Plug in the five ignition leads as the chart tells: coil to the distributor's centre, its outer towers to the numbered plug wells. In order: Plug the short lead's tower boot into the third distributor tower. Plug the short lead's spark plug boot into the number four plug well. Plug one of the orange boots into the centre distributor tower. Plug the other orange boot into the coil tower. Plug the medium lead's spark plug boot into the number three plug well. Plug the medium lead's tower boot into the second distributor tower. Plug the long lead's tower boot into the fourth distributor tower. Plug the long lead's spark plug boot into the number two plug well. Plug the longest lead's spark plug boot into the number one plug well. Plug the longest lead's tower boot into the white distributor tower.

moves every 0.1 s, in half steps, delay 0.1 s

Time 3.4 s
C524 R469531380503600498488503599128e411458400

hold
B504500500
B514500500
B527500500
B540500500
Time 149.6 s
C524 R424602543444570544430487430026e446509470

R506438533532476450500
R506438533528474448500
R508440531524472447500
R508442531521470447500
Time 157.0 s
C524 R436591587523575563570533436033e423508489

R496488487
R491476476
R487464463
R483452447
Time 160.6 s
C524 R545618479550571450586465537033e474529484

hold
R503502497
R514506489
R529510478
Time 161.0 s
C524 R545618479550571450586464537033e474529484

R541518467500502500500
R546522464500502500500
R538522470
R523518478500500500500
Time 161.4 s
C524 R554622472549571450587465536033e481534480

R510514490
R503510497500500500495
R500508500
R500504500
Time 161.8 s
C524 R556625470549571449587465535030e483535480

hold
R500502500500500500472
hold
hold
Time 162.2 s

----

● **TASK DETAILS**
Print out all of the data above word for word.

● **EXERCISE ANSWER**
Plug in the five ignition leads as the chart tells: coil to the distributor's centre, its outer towers to the numbered plug wells. In order: Plug the short lead's tower boot into the third distributor tower. Plug the short lead's spark plug boot into the number four plug well. Plug one of the orange boots into the centre distributor tower. Plug the other orange boot into the coil tower. Plug the medium lead's spark plug boot into the number three plug well. Plug the medium lead's tower boot into the second distributor tower. Plug the long lead's tower boot into the fourth distributor tower. Plug the long lead's spark plug boot into the number two plug well. Plug the longest lead's spark plug boot into the number one plug well. Plug the longest lead's tower boot into the white distributor tower.

moves every 0.1 s, in half steps, delay 0.1 s

Time 3.4 s
C524 R469531380503600498488503599128e411458400

hold
B504500500
B514500500
B527500500
B540500500
Time 149.6 s
C524 R424602543444570544430487430026e446509470

R506438533532476450500
R506438533528474448500
R508440531524472447500
R508442531521470447500
Time 157.0 s
C524 R436591587523575563570533436033e423508489

R496488487
R491476476
R487464463
R483452447
Time 160.6 s
C524 R545618479550571450586465537033e474529484

hold
R503502497
R514506489
R529510478
Time 161.0 s
C524 R545618479550571450586464537033e474529484

R541518467500502500500
R546522464500502500500
R538522470
R523518478500500500500
Time 161.4 s
C524 R554622472549571450587465536033e481534480

R510514490
R503510497500500500495
R500508500
R500504500
Time 161.8 s
C524 R556625470549571449587465535030e483535480

hold
R500502500500500500472
hold
hold
Time 162.2 s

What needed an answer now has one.